I was the most unpopular kid known to humanity but I wouldn’t stoop to being servile to the class’s aristocracy. And it always felt like a huge betrayal when my brother and sister rejects simpered and begged for approval.

It’s only now that I finally figured out why political Twitter makes my blood boil. I still feel vicarious shame for people who are so desperate for approval.

6 thoughts on “Unpopular Kids”

    1. It seems like Facebook has gone a lot in this direction recently, that’s true. But FB only brings the inner idiot out in people, not the inner class clown. At least, on my FB nobody is trying to be funny. They are only trying to be apocalyptic.


      1. that explains why the only social media platform I can abide is twitter, it’s stupid and anyone who takes it seriously as any kind of medium of serious expression is…. very odd, but it’s mean.

        Facebook always feels to me like I’ve stumbled by mistake into the most boring family reunion on earth, one in which everybody is terrified of any kind of disagreement and so everybody praises everybody for remembering to breathe … oh and look Uncle Goober sat down! Good job Uncle Goober! And look! It’s weather of some kind (everybody claps)

        Instagram feels like a bunch of shysters trying to sell each other get rich quick schemes that none of them believe in (plus they’re all broke and trying to hide it).

        Twitter is like a filthy dive bar where failed members of the Algonquin table go to have a quick gin and tonic and practice tearing each other to shreds verbally with no pretense or malice. Not exactly life affirming, but at least there’s an occasional good line.


        1. I guess you were more popular in high school than me. Which is a very easy thing to do. 🙂

          My Facebook is filled with wailing about Trump. I don’t even go there to look at baby pictures any more because I can’t stand this much collective outrage. I really enjoyed my innocent baby picture hobby and now I’m deprived of it because of the wailing.

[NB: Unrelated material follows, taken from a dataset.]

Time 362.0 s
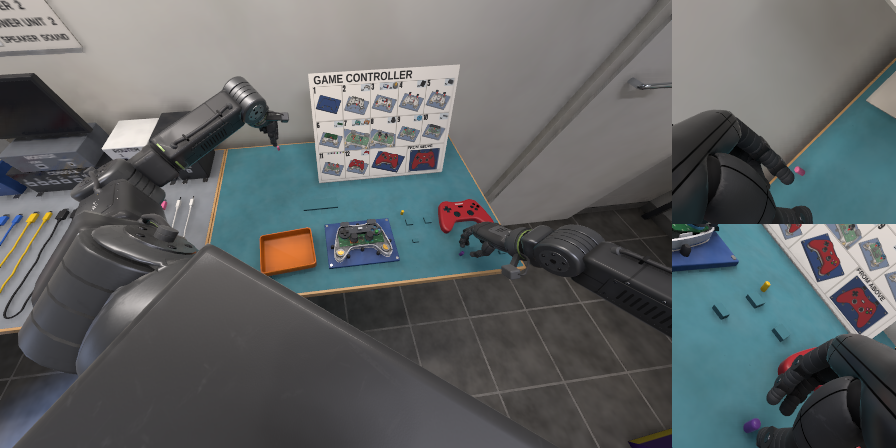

          1. ” you were more popular in high school than me”

            I dunno… I was mostly an oblivious, outsider weirdo, the idea of popularity was alien and exotic.

            I never got into FB enough for it to be ruined for me, the few times I kind of stuck a toe in I felt overwhelmed by tidal waves of vapid niceness (I’m all in favor of niceness as long as I’m not expected to…. participate…. brrrrrr). And of course most of those wailing about Trump are having a grand old time, he’s gives them a feeling of relevance as they “resist” that Hillary couldn’t).



            1. I actually miss the vapid FB now that I’ve seen the alternative. I’d rather see kitty photos than witness the unraveling of friends and colleagues. When I see a Ukrainian grandma whose English vocabulary is maybe 15 words repost some idiotic piece about Trump’s concentration camps and comparisons to the Holocaust, I miss the time when she used to post photos of her needlepoint and fat, happy toddlers.